I want to conclude by raising another problem. Finding ways to visualize blur, vagueness, ambiguity, equivocality, and uncertainty in all areas of scientific and cultural production are, I believe, among the central issues of our time. Quantum mechanics, born at the close of the nineteenth century, has made us familiar if not exactly comfortable with the bizarre and counterintuitive actions of the tiny denizens of the submicroscopic realm. Not only does quantum theory undermine solid object by supposing them to be waves, it injects uncertainty into their positions and movements, so that as we gain knowledge about one property, we lose it about another. (p.464)
Barbara Maria Stafford ‘Picturing Uncertainty: From Representation to Mental Representation’
   
We already visualize blur, now we have to touch blur in order to sette down it. And, Making new reality of no weight.
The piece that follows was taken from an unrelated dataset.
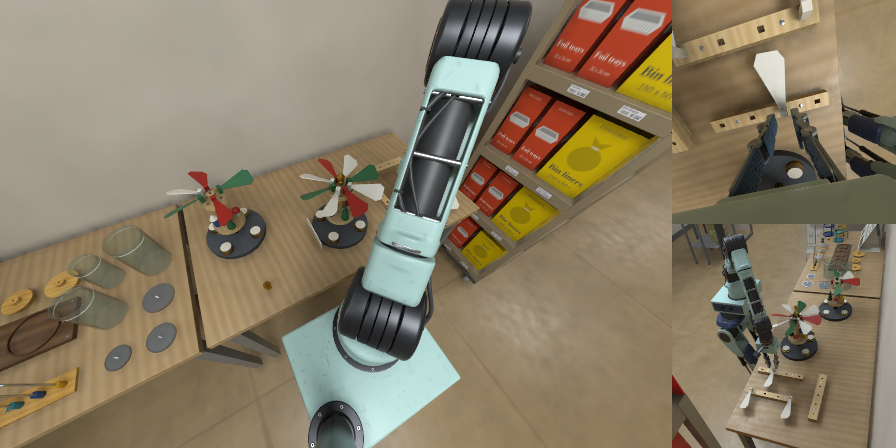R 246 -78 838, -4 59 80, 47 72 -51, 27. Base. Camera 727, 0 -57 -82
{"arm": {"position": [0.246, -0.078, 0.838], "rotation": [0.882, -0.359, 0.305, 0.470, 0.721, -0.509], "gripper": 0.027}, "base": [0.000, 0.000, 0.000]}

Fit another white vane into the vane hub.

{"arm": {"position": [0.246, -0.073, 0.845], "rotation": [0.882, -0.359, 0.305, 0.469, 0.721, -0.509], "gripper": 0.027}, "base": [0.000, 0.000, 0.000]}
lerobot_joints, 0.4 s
Our seeing of ‘light-color’ seduces our recent touching. We have always touched materials which had their own weight. Material like the plastic mouse or the glass of the display do not change by our touch. However, now our touch to the material causes some changes in a weightless object on the electric display. The human and computer are making a new circuit for dealing with weightless objects made from ‘light-color’ via the material object which is our body and something like the mouse. Bernard Stiegler says that our touch is blurred in the digital. We apply this blurriness to the ‘light-color‘ object. When we see ‘light-color‘, we paradoxically feel the heavy density of our body by giving some weight to the weightless object via our touching. We believe our body’s weight and density in the ‘light-color’, weightless world. And this belief creates new ‘Display Acts’ for our action.

--
Touching Concepts
This is an extension of the fingers appearing in Chapter 3 where a finger traces corners. However, the corners traced here are dotted lines, parentheses, and things made up of conceptual elements, and hence can’t actually be touched. “Touching concepts” is a representation that you don’t experience in your daily life; this is an endeavor to use “perceiving difference” as a means to give you that experience. (p.143)
Masahiko Sato “Difference”

an affinity between “Touching Concepts” and “Touching light color”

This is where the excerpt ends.